As to NVIDIA wait and see :D
 
What do I think? I think DX9 hardware will help bring many effects never before seen in videocards. While Nvidia did 12 pixel shader operations in a pass on a Geforce3 , and the 8500 22 ops per pass , the 9700 does 160 per pass. You can do a lot of things with 160 ops per pass .Further , you can multipass the shaders and do shaders with 1000s of ops 2nd 128bit color precision can show a dramatic difference , that is more precision than in Toy Story.

Um, isn't it 64bits of percision? While the pipelines bitness is considered 128bit because of the two 64bit texture units?

ATI showed a Renderman shader running realtime on the 9700 . That was impressive by itself, but it was at 50 fps.

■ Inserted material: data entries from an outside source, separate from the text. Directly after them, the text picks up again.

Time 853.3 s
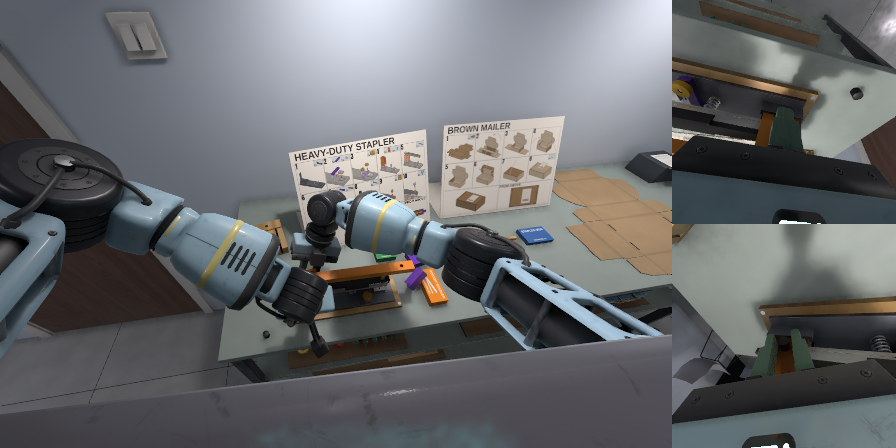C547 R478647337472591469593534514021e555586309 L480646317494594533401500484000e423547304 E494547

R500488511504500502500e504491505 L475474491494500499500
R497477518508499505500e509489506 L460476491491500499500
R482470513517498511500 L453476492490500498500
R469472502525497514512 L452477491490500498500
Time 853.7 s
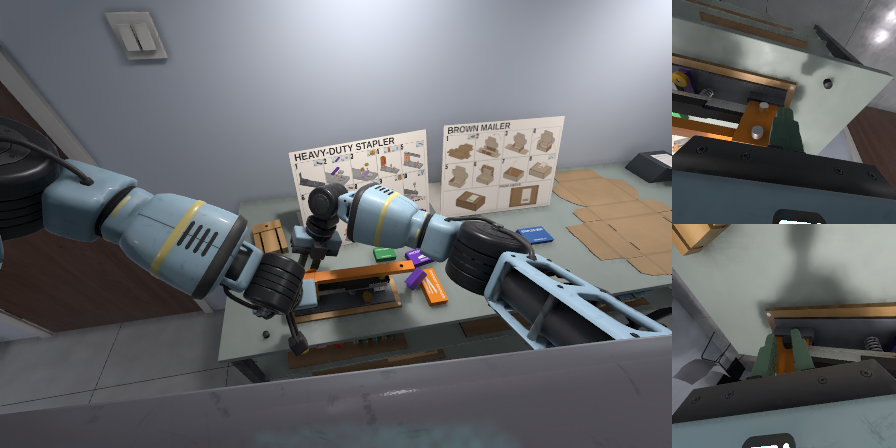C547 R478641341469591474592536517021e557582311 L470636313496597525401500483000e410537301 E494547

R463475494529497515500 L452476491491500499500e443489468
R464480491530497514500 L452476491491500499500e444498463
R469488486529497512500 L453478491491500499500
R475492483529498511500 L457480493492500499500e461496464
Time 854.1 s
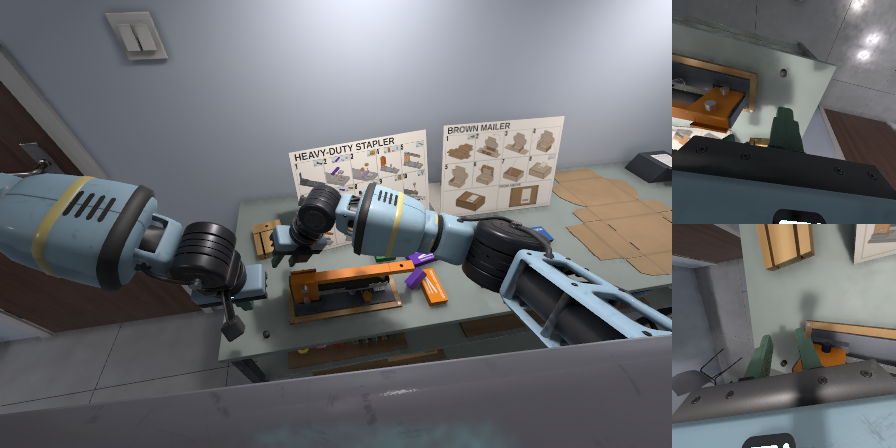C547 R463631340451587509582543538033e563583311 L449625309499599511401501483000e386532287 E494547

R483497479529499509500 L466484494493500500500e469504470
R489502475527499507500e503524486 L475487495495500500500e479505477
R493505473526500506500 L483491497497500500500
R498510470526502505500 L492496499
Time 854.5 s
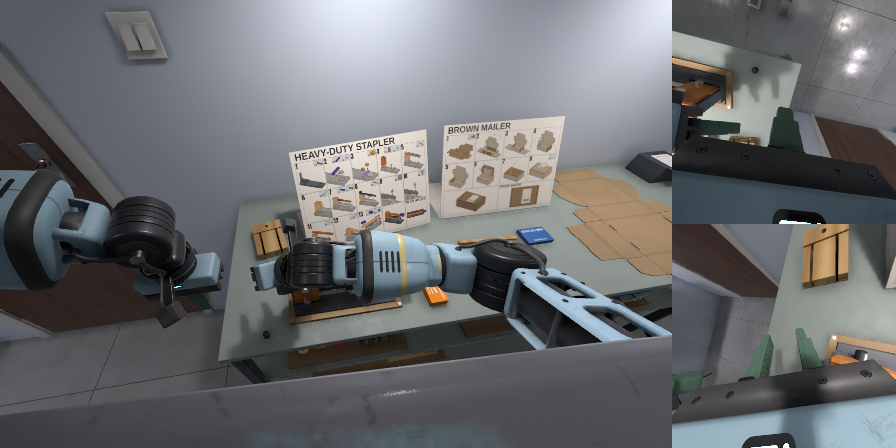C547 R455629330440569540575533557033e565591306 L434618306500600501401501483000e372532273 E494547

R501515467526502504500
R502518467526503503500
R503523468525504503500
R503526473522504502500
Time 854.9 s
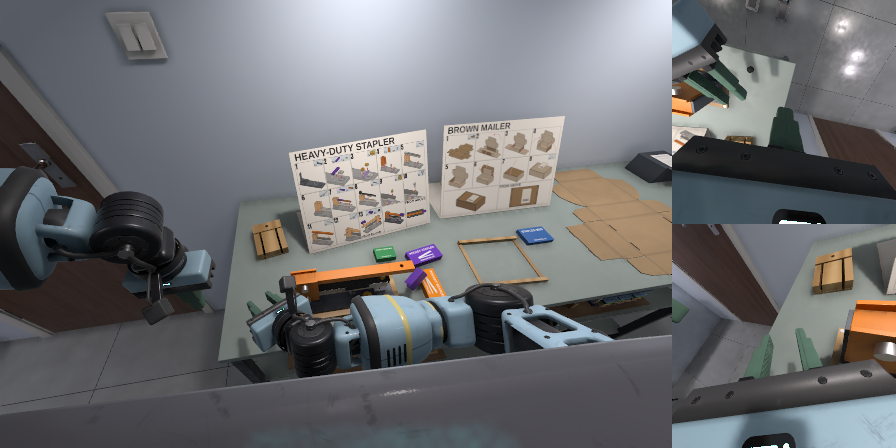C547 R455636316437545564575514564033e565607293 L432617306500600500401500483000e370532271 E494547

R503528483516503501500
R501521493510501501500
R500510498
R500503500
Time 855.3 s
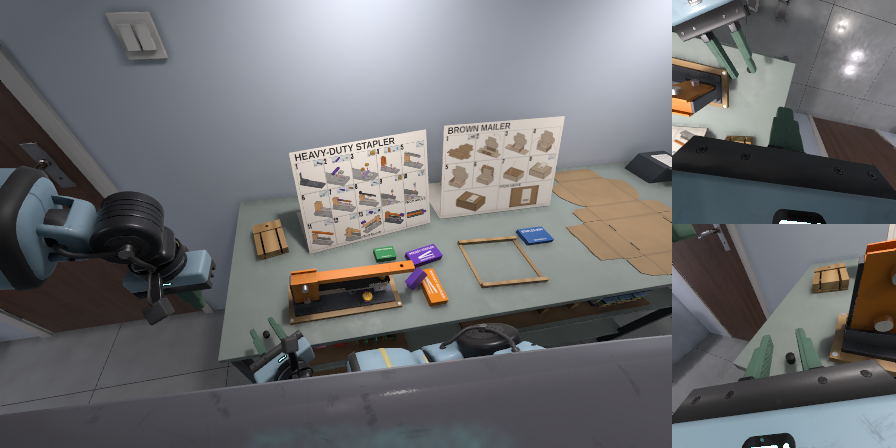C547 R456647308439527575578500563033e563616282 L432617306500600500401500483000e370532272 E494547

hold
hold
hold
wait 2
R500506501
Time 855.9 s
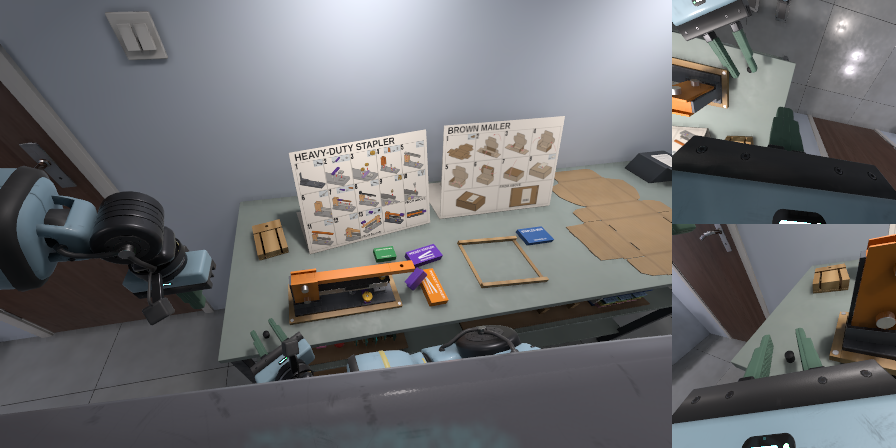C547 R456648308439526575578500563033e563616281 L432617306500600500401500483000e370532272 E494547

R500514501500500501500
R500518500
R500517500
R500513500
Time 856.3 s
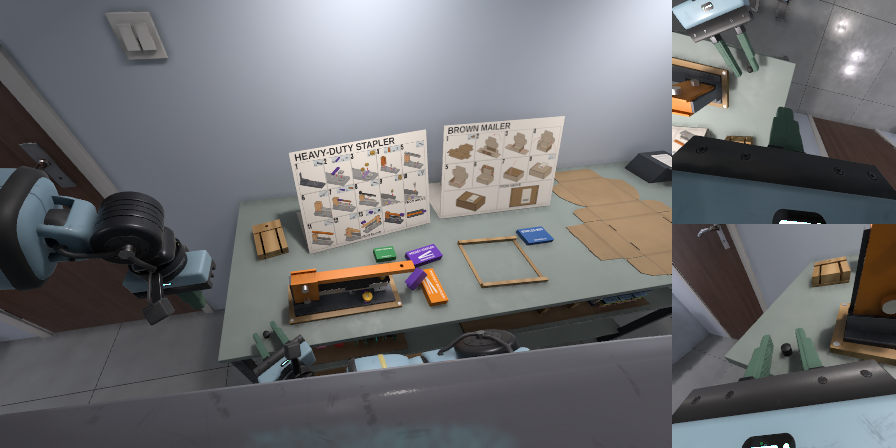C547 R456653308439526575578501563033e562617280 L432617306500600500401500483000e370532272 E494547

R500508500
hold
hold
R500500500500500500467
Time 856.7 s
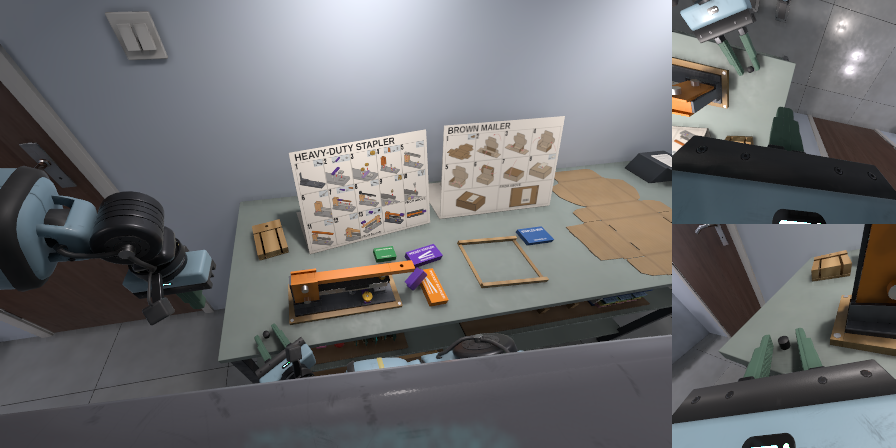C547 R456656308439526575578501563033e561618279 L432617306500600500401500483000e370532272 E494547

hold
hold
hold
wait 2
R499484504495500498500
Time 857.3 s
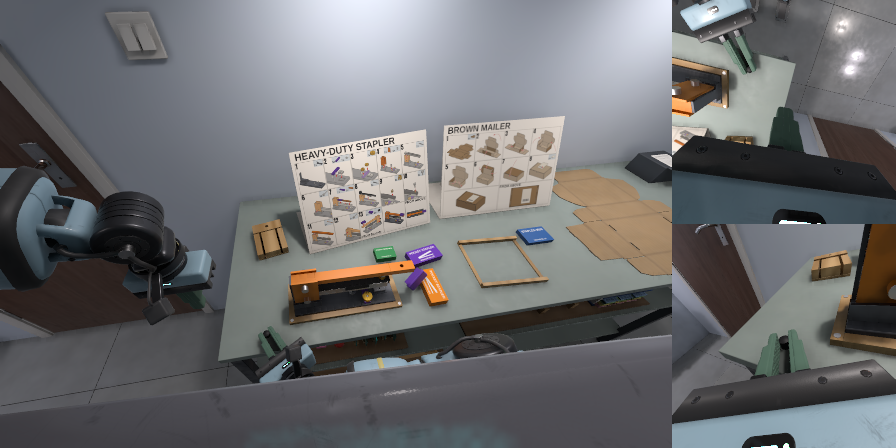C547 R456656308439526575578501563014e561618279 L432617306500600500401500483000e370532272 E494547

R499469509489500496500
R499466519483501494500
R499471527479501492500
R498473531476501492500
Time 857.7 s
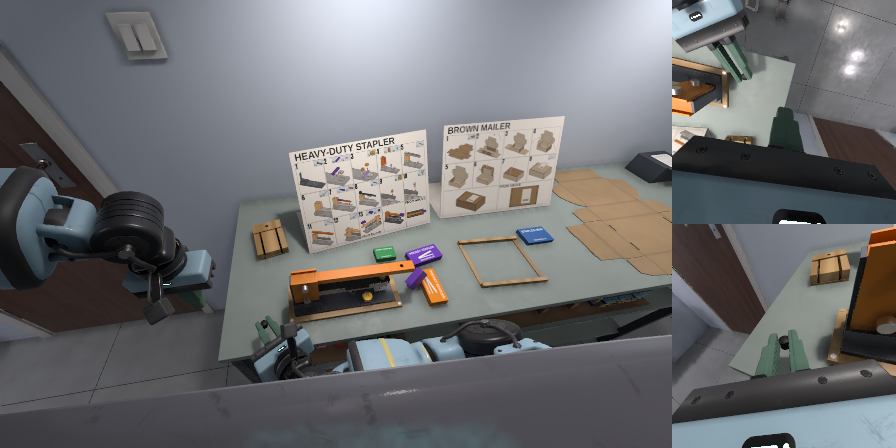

Hrm, this is interesting, one wonders how fast the 9700 can render FF:SW. It'd be neat if they did that like nVidia.

As to NVIDIA wait and see

Any more dick teasing and I'll hunt you down and cut yours off. ;)
 
Saem said:
Um, isn't it 64bits of percision? While the pipelines bitness is considered 128bit because of the two 64bit texture units?
R300 pixel shaders always operate in 128 bit float precision and clamp the result at end if neaded. That's got nothing to do with number of TMU-s.

By the way ben: If it's not to big secret which part of the industry do you work in? :)
 
Could you break down that 128/96 bits into components, mantissa and exponent, please?

Clairification:
Ben6
By 96 bit do you mean 3x32f (no alpha in there), to compare it to 24bit color. Or do you mean 4x24f?

MDolenc:
Do you know for sure that it's 128 bit all the time, or was that an assumption? It looks like an awfull waste of gates to have it on all the time.
 
Basic said:
Clairification:
Ben6
By 96 bit do you mean 3x32f (no alpha in there), to compare it to 24bit color. Or do you mean 4x24f?
It's 24 bits per channel times 4 channels. Because of alignment, it's represented as 32 bits per channel if written to the frame buffer, hence 128 bit.
 
Thanks.
Now that it's a bit smaller it's more believable that it's on all the time. Is that correct? (Sorry MDolenc if I seem to neglect you, but as I know that OpenGL guy works at ati, I know I can trust technical info as facts.) Can you say how the bits are splitted on exponent/mantissa?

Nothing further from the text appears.